Source: Jim Varsallone of the Miami Herald
Wrestling professionally since 1993, Doug Williams is one of Britain’s gifts to the sport. The current TNA Wrestling X Division champ is a ring technician, gaining the respect of his peers worldwide.
Williams continues to work well in the ring in TNA, honing his craft. A gifted athlete, he watched, listened and learned, even as a youngster growing up in Reading (Berkshire) England.
“I was a fan when I was younger, and I used to go and watch live shows in England, when I was 6 or 7-years-old,” Williams said. “I kind of lost touch with it in my early teens, but at 14, 15-years-old, I started watching again and really became fascinated with the whole performance art.”
So who influenced him?
“Mainly the English guys who were around at the time, like Dave [Fit] Finlay, Rollerball Mark Rocco [Black Tiger], guys like that and the more lightweight technical guys.
“When I was very young, 6 or 7-years-old, it tended to be the big, monstrous guys who had the most effect on me.”
Like TNA color commentator Taz, Williams first studied judo.

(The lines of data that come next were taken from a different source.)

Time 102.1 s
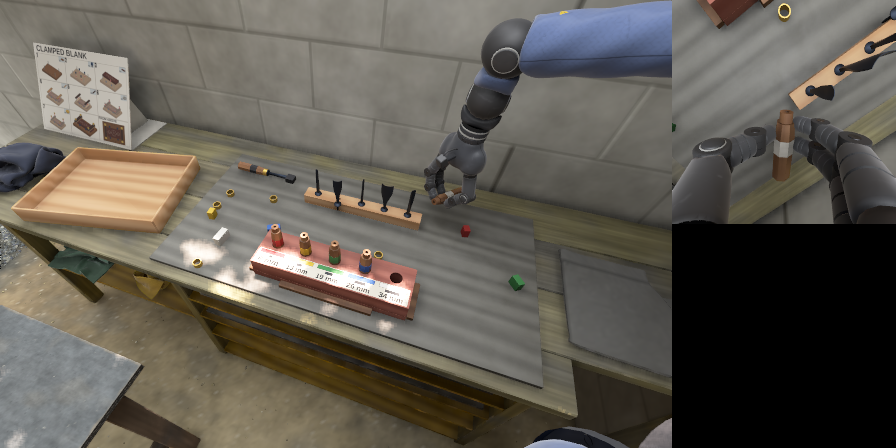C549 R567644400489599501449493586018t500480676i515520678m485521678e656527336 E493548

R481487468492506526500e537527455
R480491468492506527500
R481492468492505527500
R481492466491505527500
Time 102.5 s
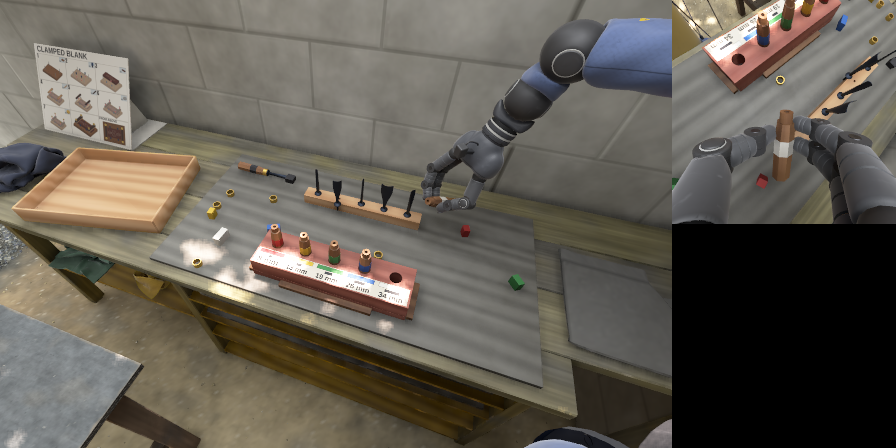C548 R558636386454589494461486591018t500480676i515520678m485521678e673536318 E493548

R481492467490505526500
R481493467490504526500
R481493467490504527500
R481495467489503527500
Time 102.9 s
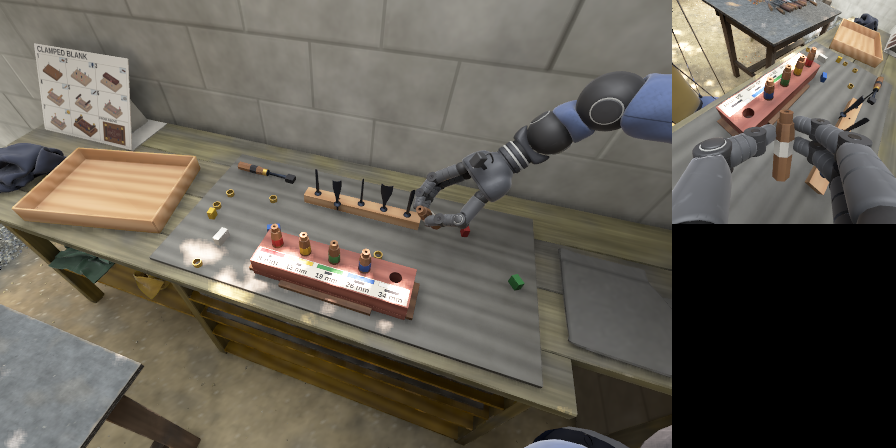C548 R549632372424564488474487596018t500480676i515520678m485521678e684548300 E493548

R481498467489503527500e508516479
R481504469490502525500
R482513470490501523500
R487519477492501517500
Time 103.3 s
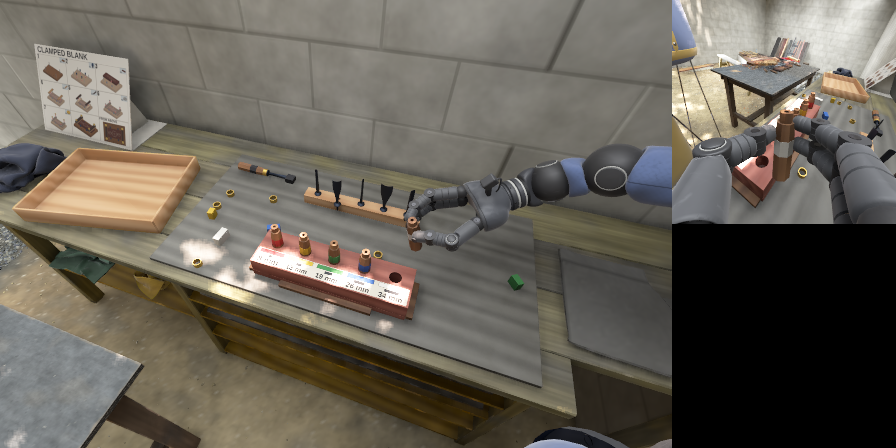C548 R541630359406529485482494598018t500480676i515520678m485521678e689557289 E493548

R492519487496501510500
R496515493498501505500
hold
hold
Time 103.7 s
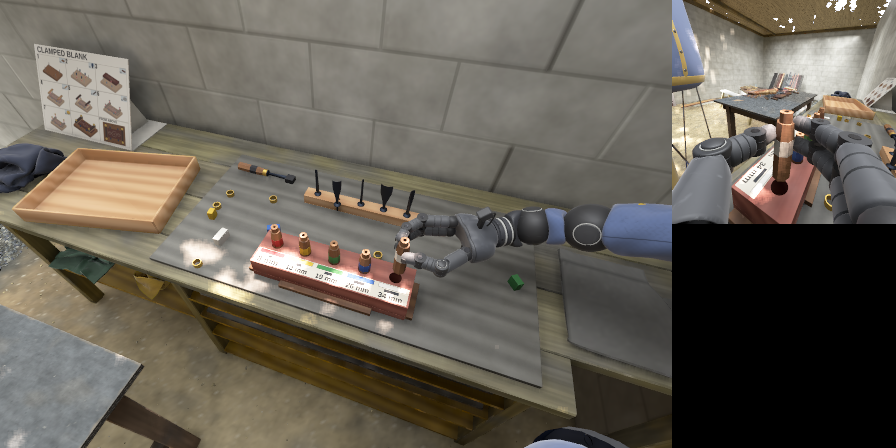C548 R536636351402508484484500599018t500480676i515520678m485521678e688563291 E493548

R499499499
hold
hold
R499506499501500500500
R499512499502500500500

“I started judo when I was 11,” he said. “There are a lot of things in wrestling that came from martial arts. Learning how to fall correctly, timing, certain throws and general grappling that judo teaches you will help when it transitions to professional wrestling. There’s a few things that don’t help, that work against you as well.”

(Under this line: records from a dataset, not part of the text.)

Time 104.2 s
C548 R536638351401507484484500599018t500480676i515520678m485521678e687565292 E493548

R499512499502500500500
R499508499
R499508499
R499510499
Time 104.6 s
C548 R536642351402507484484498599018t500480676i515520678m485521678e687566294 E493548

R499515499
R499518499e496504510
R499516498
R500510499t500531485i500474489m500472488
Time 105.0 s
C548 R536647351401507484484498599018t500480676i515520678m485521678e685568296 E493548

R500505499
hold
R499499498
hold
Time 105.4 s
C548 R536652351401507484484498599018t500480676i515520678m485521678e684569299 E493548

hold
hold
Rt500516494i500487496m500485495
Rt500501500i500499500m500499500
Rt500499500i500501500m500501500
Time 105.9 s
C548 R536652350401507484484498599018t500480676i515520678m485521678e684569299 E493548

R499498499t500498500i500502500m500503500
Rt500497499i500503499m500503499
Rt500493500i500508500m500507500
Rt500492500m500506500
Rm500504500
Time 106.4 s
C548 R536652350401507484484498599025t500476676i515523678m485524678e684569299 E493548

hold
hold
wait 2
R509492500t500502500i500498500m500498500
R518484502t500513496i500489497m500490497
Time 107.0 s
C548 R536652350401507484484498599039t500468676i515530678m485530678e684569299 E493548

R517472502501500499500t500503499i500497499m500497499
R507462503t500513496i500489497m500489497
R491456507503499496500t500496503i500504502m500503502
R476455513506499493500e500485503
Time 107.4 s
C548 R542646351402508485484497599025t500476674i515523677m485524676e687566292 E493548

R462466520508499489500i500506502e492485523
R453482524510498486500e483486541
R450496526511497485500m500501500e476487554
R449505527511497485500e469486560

Williams had a promising judo career.
“Luckily, I happen to be pretty good at judo,” Williams said, “and there was a time when I potentially could have gone to the Olympics, but circumstances arose, and I couldn’t do that. I stopped.
“It was shortly after I was a British judo champion at my weight category that I started training to be a pro wrestler, anyway. That was my main passion, so it was always going to take over, regardless.”
Judo is not known for being financially rewarding. Was that a factor?
“When I was younger, no,” Williams said. “I was always ambitious, of course, when it came to pro wrestling, but I never really fully expected to be making a full-time living out of it. You just take it stage by stage, in hopes of building your career up as such, so you can.”
How difficult is it in the UK to find a place to train, a reputable place?
“It wasn’t particularly difficult,” Williams said. “When I started, it wasn’t so much there were places to train specifically. There were gyms, but the way you learned was that you went and helped the promoter or you helped set up the ring. Then you get in beforehand with a few of the guys, and they showed you how to do some things, or they stretched you or whatever. So out of the course of the week of working for the promoter as a ring boy or whatever, you learned how to wrestle.
“It was a case of asking the promoter, `Can I help you out? Can I do this or that?’ That’s how I learned.
“Now it’s different. Now there are hundreds of schools over there.”
What was it like?
“When I was rolling around with the guys in the ring, I probably surprised a few of them because they didn’t know about my judo background,” he said. “From that point of view, it was easy; the hard part obviously was getting the showmanship aspects down, the theatrical aspects and all the things that encompass wrestling that isn’t involved in any other kind of sport — running the ropes, falling out of the ring. They weren’t difficult, but they took time to develop properly.”